Here we show a combined plot of six different layouts of the same exact network. We can appreciate how different the results are when using different layout algorithms, and we encourage trying out different layouts which best suit your particular needs. The ggraph documentation page shows many more options for different graph layouts that you can use.

We can also provide a “custom” layout, which can be any set of 2D coordinates for each of the nodes. Here we show how we can use the co-expression UMAP layout that we computed previously. We also make a few additional modifications.

  • Make the size of each node scaled by the kME.
  • Highlight hub genes by giving them a black outline and plotting them on top.
# get the UMAP df and subset by genes that are in our graph
umap_df <- GetModuleUMAP(seurat_obj)
umap_layout <- umap_df[names(V(graph)),] %>% dplyr::rename(c(x=UMAP1, y = UMAP2, name=gene))
rownames(umap_layout) <- 1:nrow(umap_layout)

# create the layout
lay <- ggraph::create_layout(graph, umap_layout)
lay$hub <- V(graph)$hub

p <- ggraph(lay) + 
  geom_edge_link(aes(alpha=weight, color=edge_color)) +
  geom_node_point(data=subset(lay, hub == ''), aes(color=module, size=kME)) + 
  geom_node_point(data=subset(lay, hub != ''), aes(fill=module, size=kME), color='black', shape=21) +
  scale_colour_manual(values=mod_cp) +
  scale_fill_manual(values=mod_cp) +
  scale_edge_colour_manual(values=mod_cp) +
  geom_node_label(aes(label=hub), repel=TRUE, max.overlaps=Inf, fontface='italic') +
  NoLegend()


p 

We can easily modify this plot to add a background layer showing all of the other genes in our co-expression network.
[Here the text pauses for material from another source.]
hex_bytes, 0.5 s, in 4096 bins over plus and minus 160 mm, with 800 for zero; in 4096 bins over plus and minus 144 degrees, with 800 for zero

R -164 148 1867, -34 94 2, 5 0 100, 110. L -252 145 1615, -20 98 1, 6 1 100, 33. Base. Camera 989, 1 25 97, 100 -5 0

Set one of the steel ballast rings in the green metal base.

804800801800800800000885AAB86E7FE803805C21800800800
We will also change the shape of the selected genes to better differentiate them from the background.

p <- ggraph(lay) + 
  ggrastr::rasterise(
    geom_point(inherit.aes=FALSE, data=umap_df, aes(x=UMAP1, y=UMAP2), color=umap_df$color, alpha=0.1, size=1),
    dpi=500
   ) +
  geom_edge_link(aes(alpha=weight, color=edge_color)) +
  geom_node_point(data=subset(lay, hub == ''), aes(fill=module, size=kME), color='black', shape=21) + 
  geom_node_point(data=subset(lay, hub != ''), aes(fill=module, size=kME), color='black', shape=23) +
  scale_colour_manual(values=mod_cp) +
  scale_fill_manual(values=mod_cp) +
  scale_edge_colour_manual(values=mod_cp) +
  geom_node_label(aes(label=hub), repel=TRUE, max.overlaps=Inf, fontface='italic') +
  NoLegend()

In this plot, we show the hub genes as diamonds, non-hub genes as circles, and all genes not in our pathway of interest in the background.

Since ggraph is based on ggplot2, we can easily add further customizations. In this final example, we change the gene label colors to match the assigned modules, we change the plot background to black, and we add a title in the upper right corner.

p <- ggraph(lay) + 
  ggrastr::rasterise(
    geom_point(inherit.aes=FALSE, data=umap_df, aes(x=UMAP1, y=UMAP2), color=umap_df$color, alpha=0.1, size=1),
    dpi=500
   ) +
  geom_edge_link(aes(alpha=weight, color=edge_color)) +
  geom_node_point(data=subset(lay, hub == ''), aes(fill=module, size=kME), color='black', shape=21) + 
  geom_node_point(data=subset(lay, hub != ''), aes(fill=module, size=kME), color='black', shape=23) +
  scale_colour_manual(values=mod_cp) +
  scale_fill_manual(values=mod_cp) +
  scale_edge_colour_manual(values=mod_cp) +
  geom_node_label(aes(label=hub, color=module), repel=TRUE, max.overlaps=Inf, fontface='italic') +
  NoLegend()

p <- p + 
  theme(
    panel.background = element_rect(fill='black'),
    plot.title = element_text(hjust=0.5)
  ) + 
  annotate("text", x=Inf, y=Inf, label="Nervous system development", 
  vjust=2, hjust=1.1, color='white', fontface='bold', size=5)

p

We encourage users to learn from this example, and to leverage these powerful plotting libraries to create custom network visualizations that suit their particular study.